I had this. It turned out to be caused by Normal Pressure Hydrocephalus. I had good days and bad days (and good hours and bad hours) before surgery to fix the problem. Increasing my levels of vitamin B12 and folate helped too.

I think I was lucky to have got the diagnosis when I did. A year or two later and it is unlikely I would have got the tests I needed to diagnose, and therefore I would never have got the surgery either. I rarely stagger now. I still can't heel-toe walk though. I just fall over.
 
I don't really see the point of the Long Covid clinics, or the ME/CFS ones. We have no good diagnostic, we have no treatment the money spent on all these clinics would be far better spent on research and on trials to take one of the existing bio markers to the point of being usable by GPs to diagnose with. To waste all this money on hurting patients in boggles the mind not only the waste but that no one is stopping the appalling systemic widespread mistreatment and medical malpractice.
 
I don't really see the point of the Long Covid clinics, or the ME/CFS ones. We have no good diagnostic, we have no treatment the money spent on all these clinics would be far better spent on research and on trials to take one of the existing bio markers to the point of being usable by GPs to diagnose with. To waste all this money on hurting patients in boggles the mind not only the waste but that no one is stopping the appalling systemic widespread mistreatment and medical malpractice.

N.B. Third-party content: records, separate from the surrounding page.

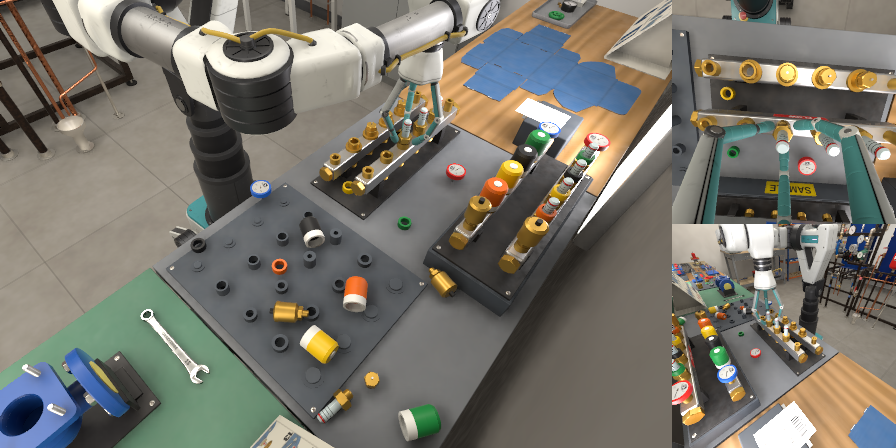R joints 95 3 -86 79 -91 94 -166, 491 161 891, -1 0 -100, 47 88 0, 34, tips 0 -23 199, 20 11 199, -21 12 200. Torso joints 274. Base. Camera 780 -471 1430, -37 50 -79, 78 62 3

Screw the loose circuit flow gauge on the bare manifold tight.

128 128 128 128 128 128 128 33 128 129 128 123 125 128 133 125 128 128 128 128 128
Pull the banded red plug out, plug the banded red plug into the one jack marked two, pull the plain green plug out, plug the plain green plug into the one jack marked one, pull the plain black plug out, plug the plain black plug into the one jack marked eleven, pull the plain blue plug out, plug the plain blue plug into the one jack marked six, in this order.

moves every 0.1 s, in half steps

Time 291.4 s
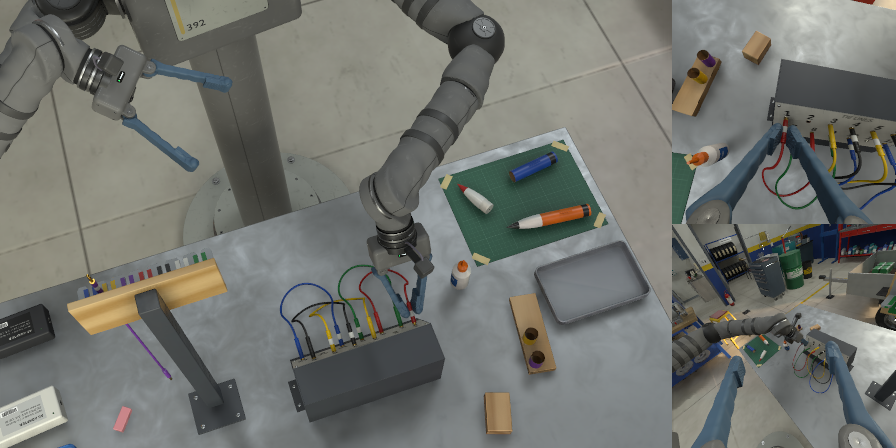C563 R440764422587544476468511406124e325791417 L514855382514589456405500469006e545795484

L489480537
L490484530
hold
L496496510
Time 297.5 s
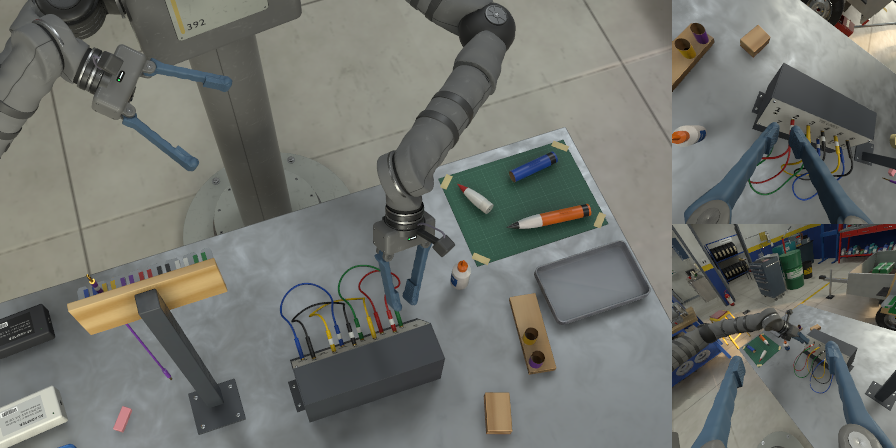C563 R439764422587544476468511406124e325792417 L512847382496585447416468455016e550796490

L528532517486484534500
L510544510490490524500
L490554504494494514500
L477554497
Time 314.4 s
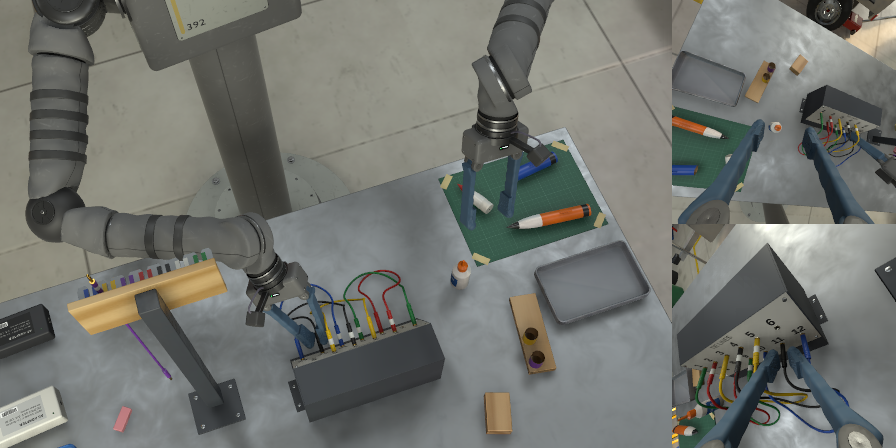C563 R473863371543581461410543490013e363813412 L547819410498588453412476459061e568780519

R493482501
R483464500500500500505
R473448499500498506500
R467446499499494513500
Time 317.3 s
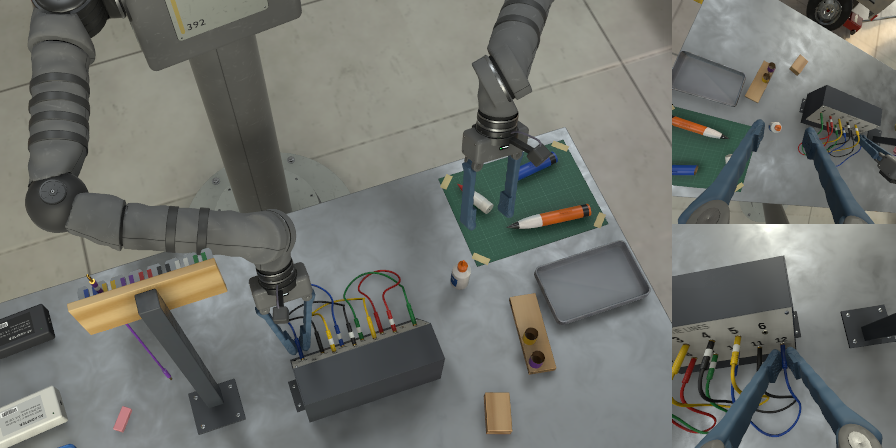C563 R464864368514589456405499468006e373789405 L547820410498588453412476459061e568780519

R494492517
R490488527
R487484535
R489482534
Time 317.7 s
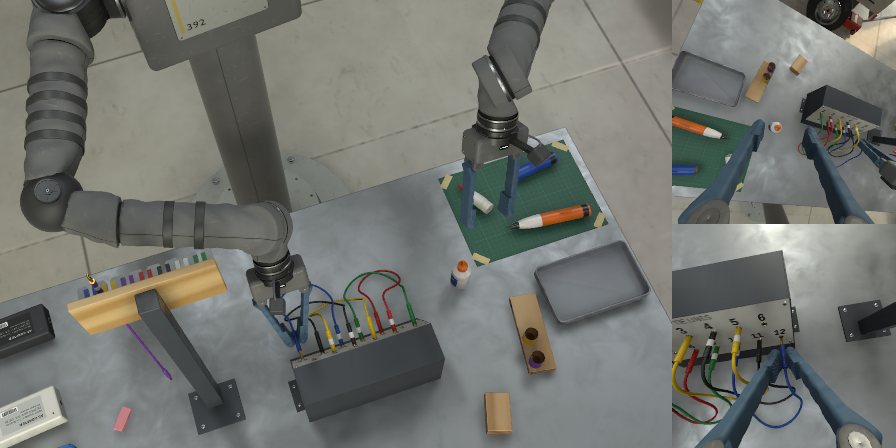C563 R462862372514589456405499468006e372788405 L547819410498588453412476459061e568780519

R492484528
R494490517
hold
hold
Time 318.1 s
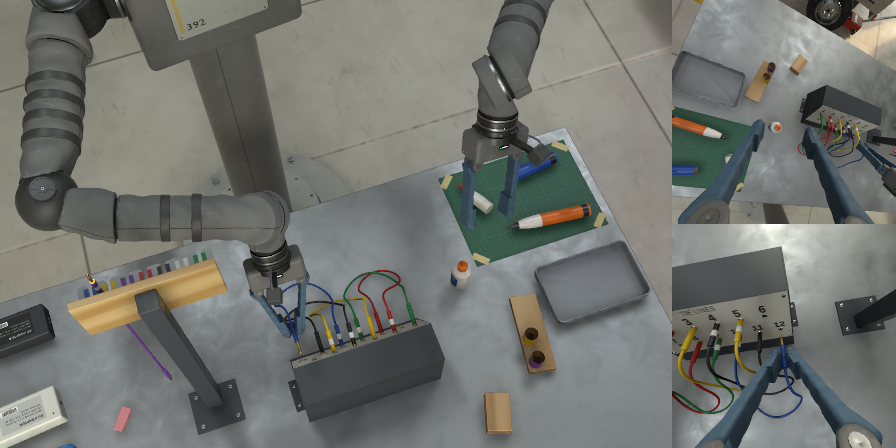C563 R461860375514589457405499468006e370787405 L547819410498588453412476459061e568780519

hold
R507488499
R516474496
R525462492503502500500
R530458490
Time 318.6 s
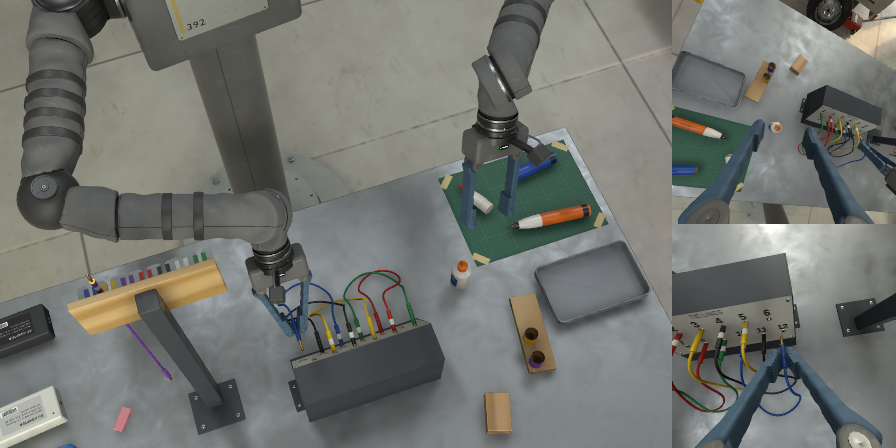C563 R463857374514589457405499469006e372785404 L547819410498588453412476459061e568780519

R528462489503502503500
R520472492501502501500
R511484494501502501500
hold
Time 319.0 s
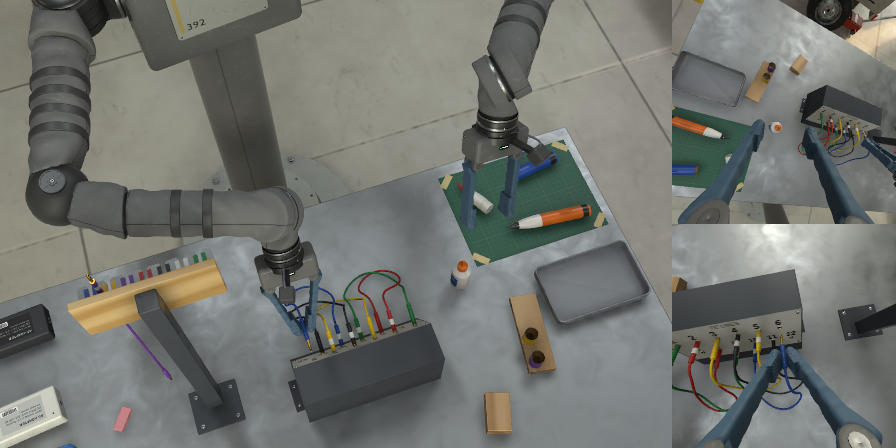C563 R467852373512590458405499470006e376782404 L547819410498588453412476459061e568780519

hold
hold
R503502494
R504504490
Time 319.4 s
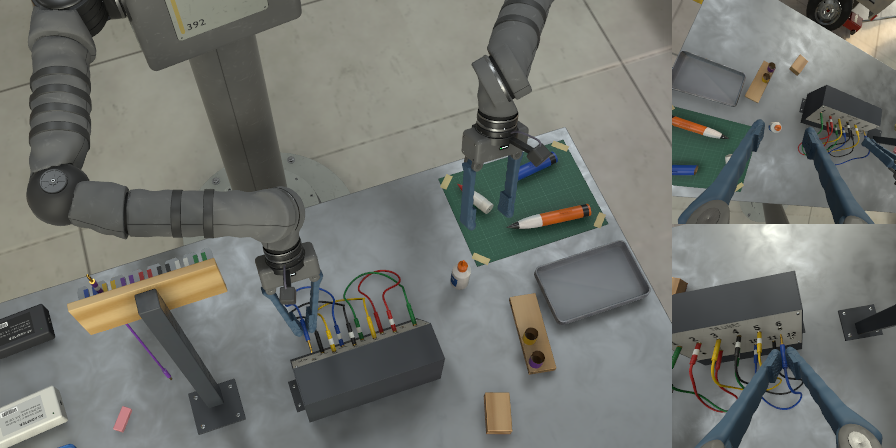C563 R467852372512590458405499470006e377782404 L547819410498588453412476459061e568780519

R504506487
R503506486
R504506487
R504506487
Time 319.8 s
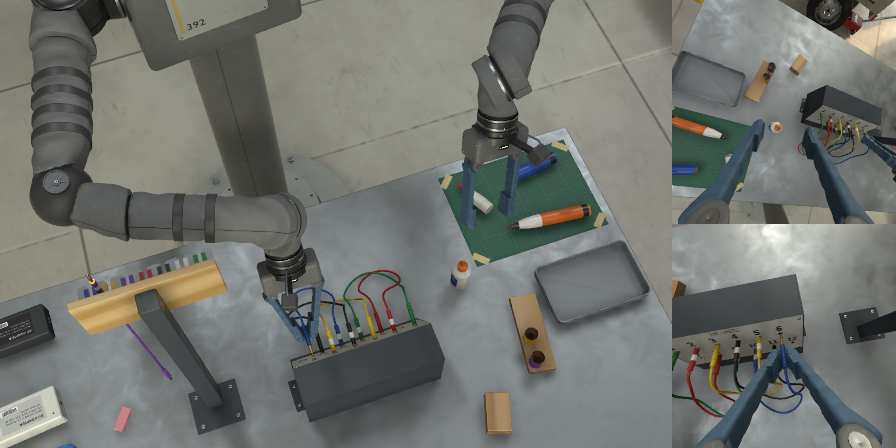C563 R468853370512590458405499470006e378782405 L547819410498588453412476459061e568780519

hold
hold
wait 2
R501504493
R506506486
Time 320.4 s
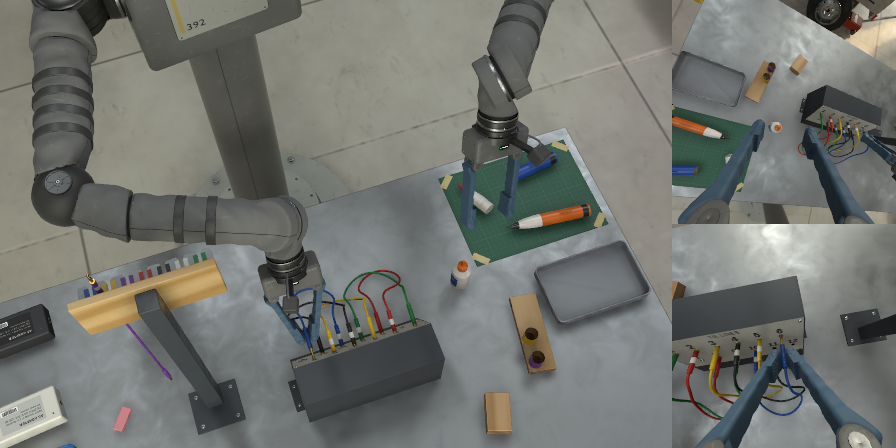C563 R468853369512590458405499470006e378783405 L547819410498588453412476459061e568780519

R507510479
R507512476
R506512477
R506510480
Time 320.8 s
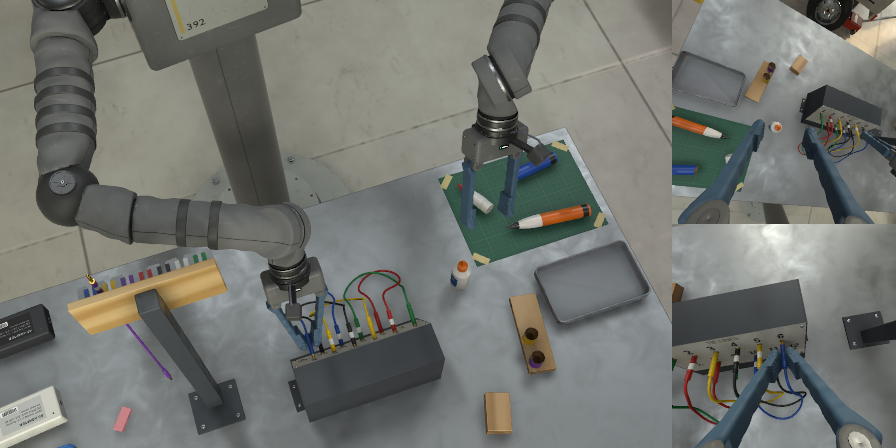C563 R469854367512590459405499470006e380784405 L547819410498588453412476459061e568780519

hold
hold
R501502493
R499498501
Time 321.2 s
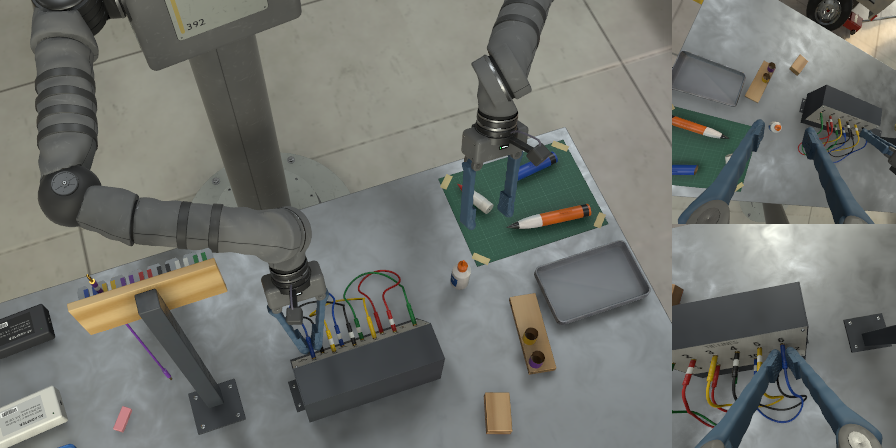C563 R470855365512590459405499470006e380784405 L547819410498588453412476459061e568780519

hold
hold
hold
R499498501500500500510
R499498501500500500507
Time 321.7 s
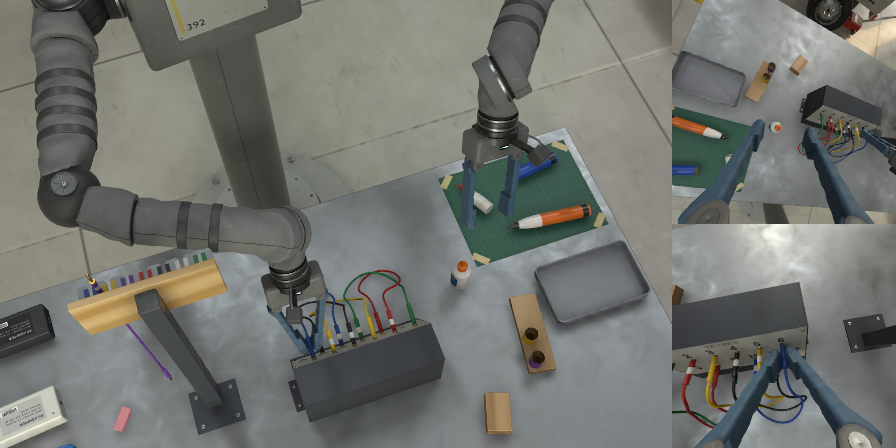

I would say there would be value in a service that helped people understand their current symptoms and to understand how to avoid worsening their condition if they display PEM, to provide medical support in managing symptoms (eg pain killers, sleep medication), to give people what little information there is on prognosis including the possibility that the may experience little or no remission, to ensure they access support in relation to work or in relation to benefits and home support if not able to work, etc. Unfortunately this doesn’t seem to be the model being considered.

The main problem is services thinking they can actually treat the condition through rehabilitation when there is as of yet no evidence that it will help and that it is likely for some it will harm.